StA Augsburg: Staatsanwalt fordert hohe Strafe für Filesharer
Die Staatsanwaltschaft Augsburg hat beim AG Augsburg Antrag auf Erlass eines Strafbefehls gegen einen Filesharer gestellt. Auf dem Rechner des Mannes wurden 46 Musikstücke sichergestellt. Pro Song fordert die Staatsanwaltschaft eine Geldstrafe in Höhe von 10 Tagessätzen. Insgesamt also 460 Tagessätze. „Diese Forderung ist viel zu hoch“, erläutert der auf Online-Recht spezialisierte Rechtsanwalt Christian Solmecke. „Im Jahr 2004 hat das Amtsgericht Cottbus einen Filesharer, der 272 Lieder angeboten hat, zu einer Strafe von 80 Tagessätzen verurteilt. Selbst dieses Urteil war schon überzogen.“
Heikel an der Situation: Ab 91 Tagessätzen gilt man als vorbestraft. Die Tagessatzhöhe richtet sich nach dem jeweiligen Einkommen. Ob das Gericht den Strafbefehl tatsächlich erlassen wird, ist noch fraglich. Der Beschuldigte bzw. sein Verteidiger (Rechtsanwalt Stefan Pfalzgraf) soll bis zum 27. Juni 2006 zu den Vorwürfen Stellung nehmen. „Allein die Höhe der von der Staatsanwaltschaft geforderten Strafe ist erschreckend“, erläutert Solmecke. Der aktuelle Fall aus Augsburg macht deutlich, wie unsicher die Staatsanwälte und Richter noch im Umgang mit dem relativ neuen Medium Internet sind.
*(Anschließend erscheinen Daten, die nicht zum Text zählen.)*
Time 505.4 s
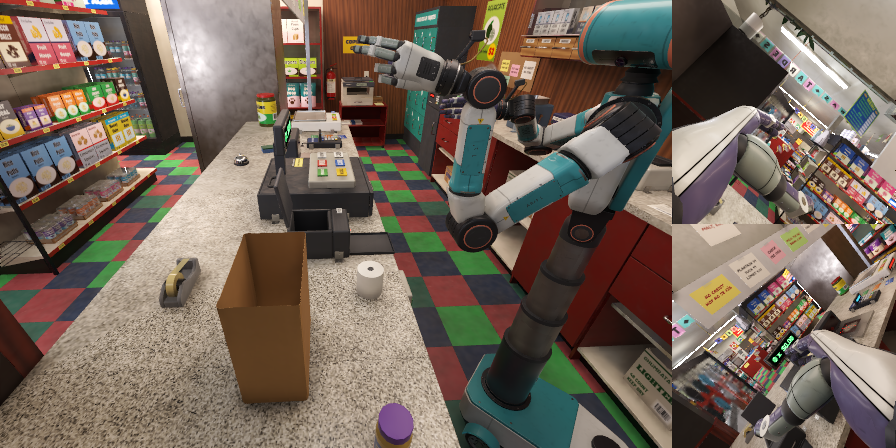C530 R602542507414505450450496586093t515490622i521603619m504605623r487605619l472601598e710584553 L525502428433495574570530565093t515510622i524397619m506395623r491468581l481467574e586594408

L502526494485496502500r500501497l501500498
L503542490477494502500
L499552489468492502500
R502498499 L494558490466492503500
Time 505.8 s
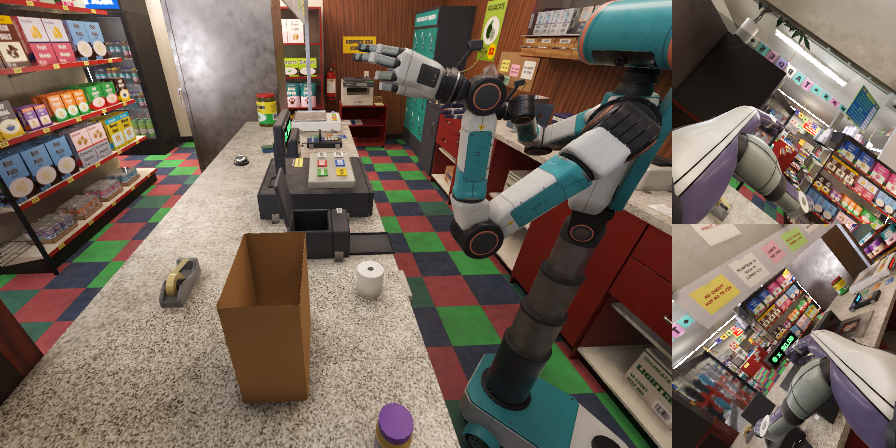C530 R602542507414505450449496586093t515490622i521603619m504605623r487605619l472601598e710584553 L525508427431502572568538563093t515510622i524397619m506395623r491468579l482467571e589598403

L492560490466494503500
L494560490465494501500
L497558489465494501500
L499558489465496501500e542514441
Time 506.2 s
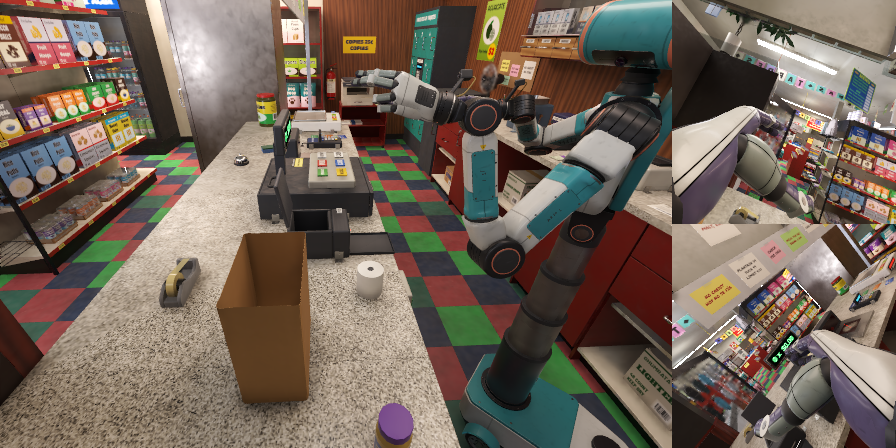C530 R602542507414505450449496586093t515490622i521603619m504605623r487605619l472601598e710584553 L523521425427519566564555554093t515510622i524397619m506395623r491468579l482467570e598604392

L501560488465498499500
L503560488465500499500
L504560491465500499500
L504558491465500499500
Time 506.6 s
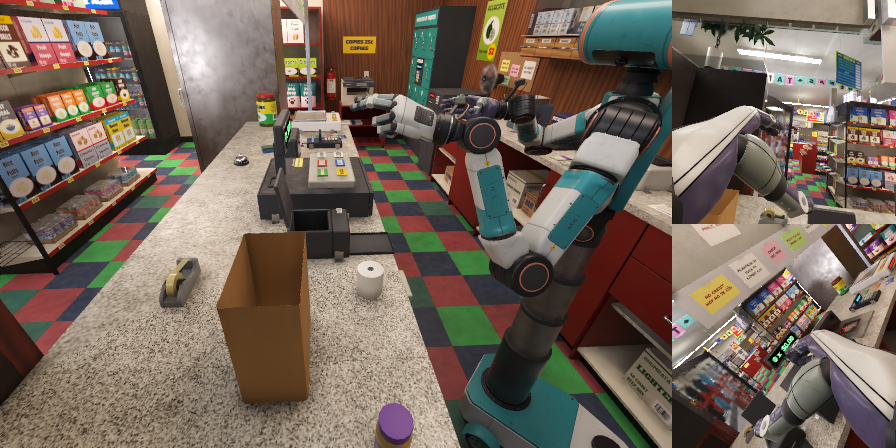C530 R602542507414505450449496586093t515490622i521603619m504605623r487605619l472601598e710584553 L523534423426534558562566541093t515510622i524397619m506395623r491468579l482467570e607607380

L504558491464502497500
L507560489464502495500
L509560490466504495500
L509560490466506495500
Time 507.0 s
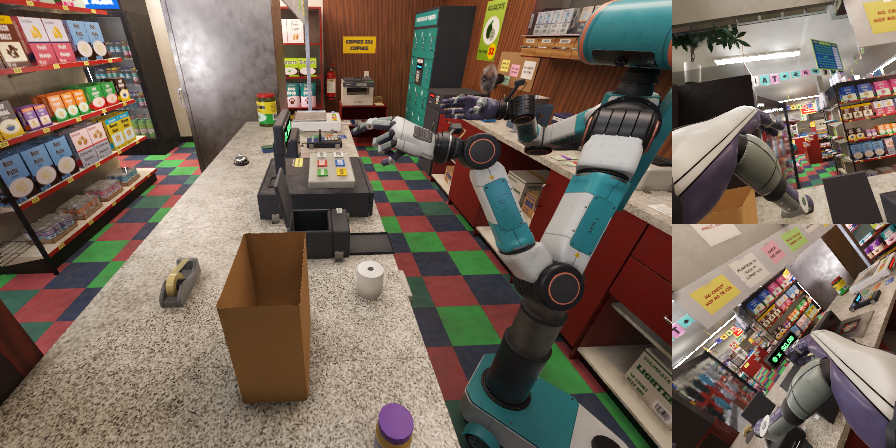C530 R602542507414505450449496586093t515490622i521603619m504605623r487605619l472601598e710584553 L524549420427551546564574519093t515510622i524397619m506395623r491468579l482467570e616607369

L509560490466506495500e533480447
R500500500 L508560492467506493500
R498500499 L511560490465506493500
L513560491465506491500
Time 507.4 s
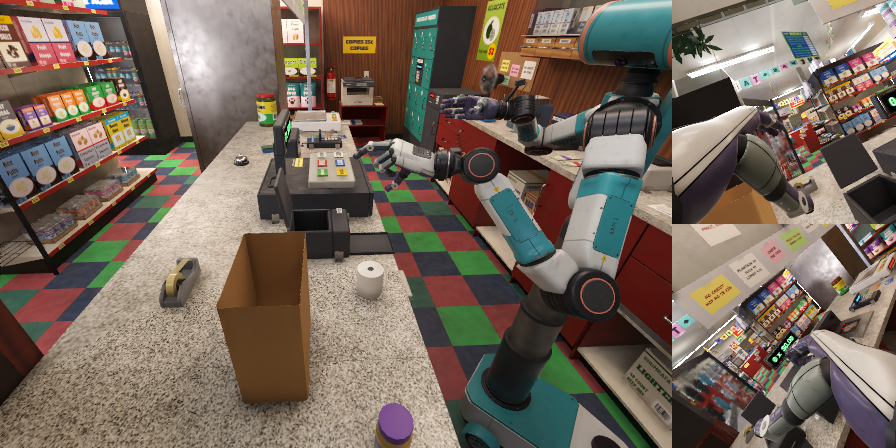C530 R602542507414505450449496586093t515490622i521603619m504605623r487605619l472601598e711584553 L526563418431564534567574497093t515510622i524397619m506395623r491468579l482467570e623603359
Nach Informationen der „Augsburger Allgemeinen“ vom 12. Mai 2006 wird dem Beschuldigten nur das Kopieren von Musikstücken vorgeworfen. „Allein das Kopieren bzw. das Herunterladen von Musik zu privaten Zwecken ist erlaubt, nur das Anbieten ist strafbar“, macht Anwalt Solmecke deutlich. Hier ist also schon fraglich, ob überhaupt eine strafbare Handlung begangen worden ist.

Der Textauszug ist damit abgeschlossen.